Wednesday, June 02, 2004

Today's aphorism, and another useless tagline from the past.

"Nothing will make you forget what you were saying quicker than seeing a three-legged dog."

and

"Strong enough for a man yet made for a woman."


Adkins Diet? South Beach Diet? The Anna Nicole Cocaine, Elephant Sedatives and TrimSpa Diet? It's really tough to choose the right diet plan these days. Lo carb or no carb, I've got another one just for you. It's called the X-Ray Diet.

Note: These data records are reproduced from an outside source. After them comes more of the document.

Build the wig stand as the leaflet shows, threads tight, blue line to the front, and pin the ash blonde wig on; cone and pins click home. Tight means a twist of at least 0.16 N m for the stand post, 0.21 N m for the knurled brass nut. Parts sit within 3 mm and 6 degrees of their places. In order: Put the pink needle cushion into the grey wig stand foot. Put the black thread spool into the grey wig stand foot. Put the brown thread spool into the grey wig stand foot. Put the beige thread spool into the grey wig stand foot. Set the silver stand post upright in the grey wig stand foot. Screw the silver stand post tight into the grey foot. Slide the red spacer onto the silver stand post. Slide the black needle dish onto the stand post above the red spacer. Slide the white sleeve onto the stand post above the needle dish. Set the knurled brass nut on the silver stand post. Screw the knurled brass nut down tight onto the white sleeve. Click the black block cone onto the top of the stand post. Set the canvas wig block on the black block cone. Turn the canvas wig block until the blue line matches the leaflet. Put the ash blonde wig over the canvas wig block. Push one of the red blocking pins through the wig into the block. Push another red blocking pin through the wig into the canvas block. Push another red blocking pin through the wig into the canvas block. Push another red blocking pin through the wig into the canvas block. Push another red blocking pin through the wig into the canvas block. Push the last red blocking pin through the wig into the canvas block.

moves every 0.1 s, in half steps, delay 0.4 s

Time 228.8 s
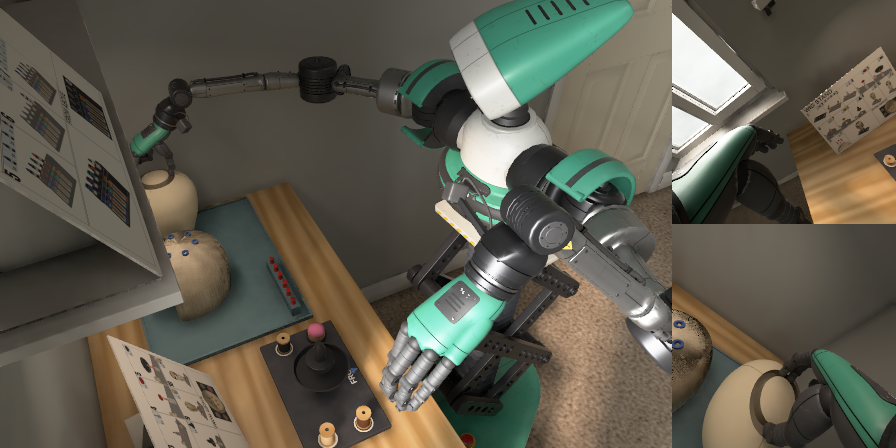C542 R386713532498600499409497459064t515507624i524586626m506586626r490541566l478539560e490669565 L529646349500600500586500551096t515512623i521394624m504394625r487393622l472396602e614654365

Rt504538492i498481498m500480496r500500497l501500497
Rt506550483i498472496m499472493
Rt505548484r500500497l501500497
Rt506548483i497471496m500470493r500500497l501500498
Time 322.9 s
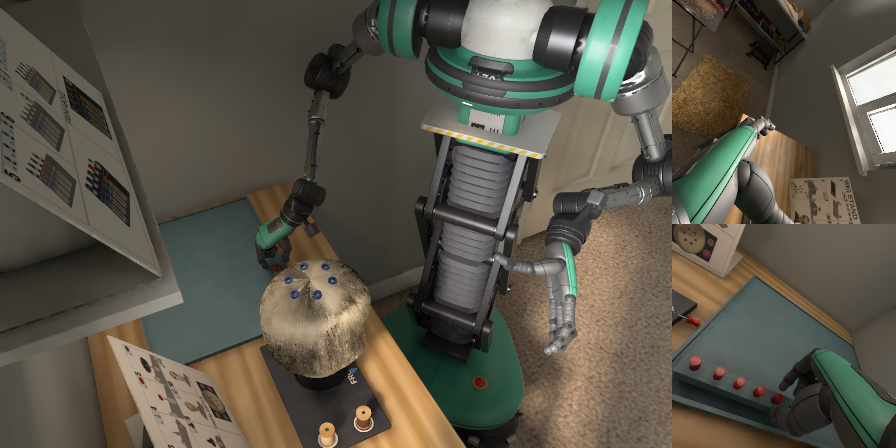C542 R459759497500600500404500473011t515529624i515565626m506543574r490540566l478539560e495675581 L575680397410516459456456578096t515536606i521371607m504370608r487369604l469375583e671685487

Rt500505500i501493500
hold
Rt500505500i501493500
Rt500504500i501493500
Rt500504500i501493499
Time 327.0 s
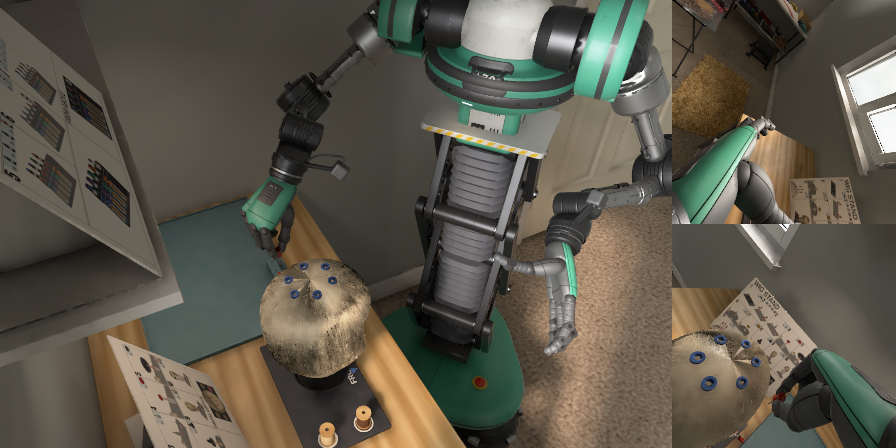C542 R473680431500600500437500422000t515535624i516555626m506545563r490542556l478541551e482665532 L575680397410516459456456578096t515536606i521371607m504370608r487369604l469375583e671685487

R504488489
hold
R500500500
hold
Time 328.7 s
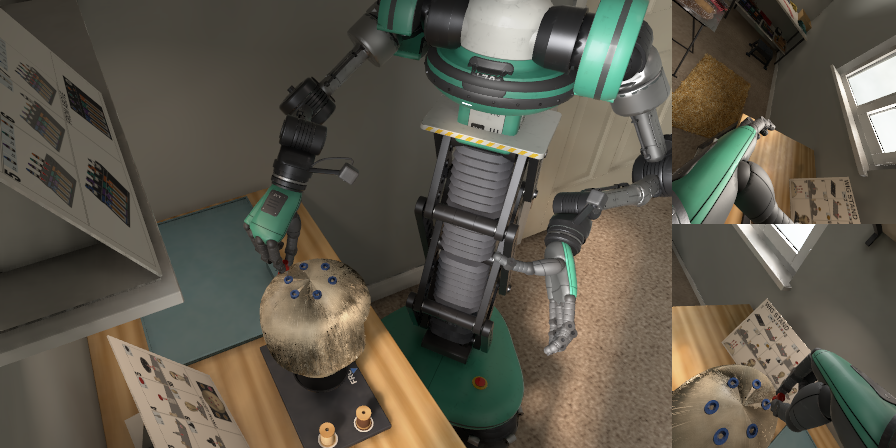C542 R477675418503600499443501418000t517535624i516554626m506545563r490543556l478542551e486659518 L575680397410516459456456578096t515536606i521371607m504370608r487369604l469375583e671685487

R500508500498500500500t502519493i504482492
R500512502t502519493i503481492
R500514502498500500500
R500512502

First we'll start with an x-ray of your abdomen and show you exactly where all those cheese-topped bacon and porkskin sandwiches (no bread, please) are residing in your colon. Then you get to keep the x-ray and hang it on your fridge. If you still want to eat anything solid after that, aww go on, treat yourself. You're possibly a lost cause and therefore, go onnnnnn, you can have it. Just say no to drugs and bread.

I saw the inside of my insides today via x-ray technology. And let me tell you, it's hard to talk straight with a doctor when you're both basking in the glow of your bra underwires on an x-ray. I tried not to laugh, and grabbed my mouth instead, as if I were truly engulfed in my own bag of entrails. "Mmm hmmmm...Is that a tumor? Is that broccoli? Is this comparison why I will never be able to look at broccoli again? Is that a tumor? Is that thing swollen? It's not a swollen tumor, is it?"

At that point, I wish I'd had a bullet lodged somewhere in my ribcage just to shift the focus away from any details.

It all went better than expected since I always expect to be told I had eaten five pounds of nickels, dimes, buttons and needles in my sleep. That would have been true entertainment. But no. So as I was leaving, feeling compelled as always to say something witty at the end of each departure (do I have to tell you it usually comes out useless), I pulled the door closed behind me and said to the my doctor as he was pulling down my x-rays in the hall, "Thanks again. X-rays are neat."

Then I get that familiar look and smile. I think it's called pity.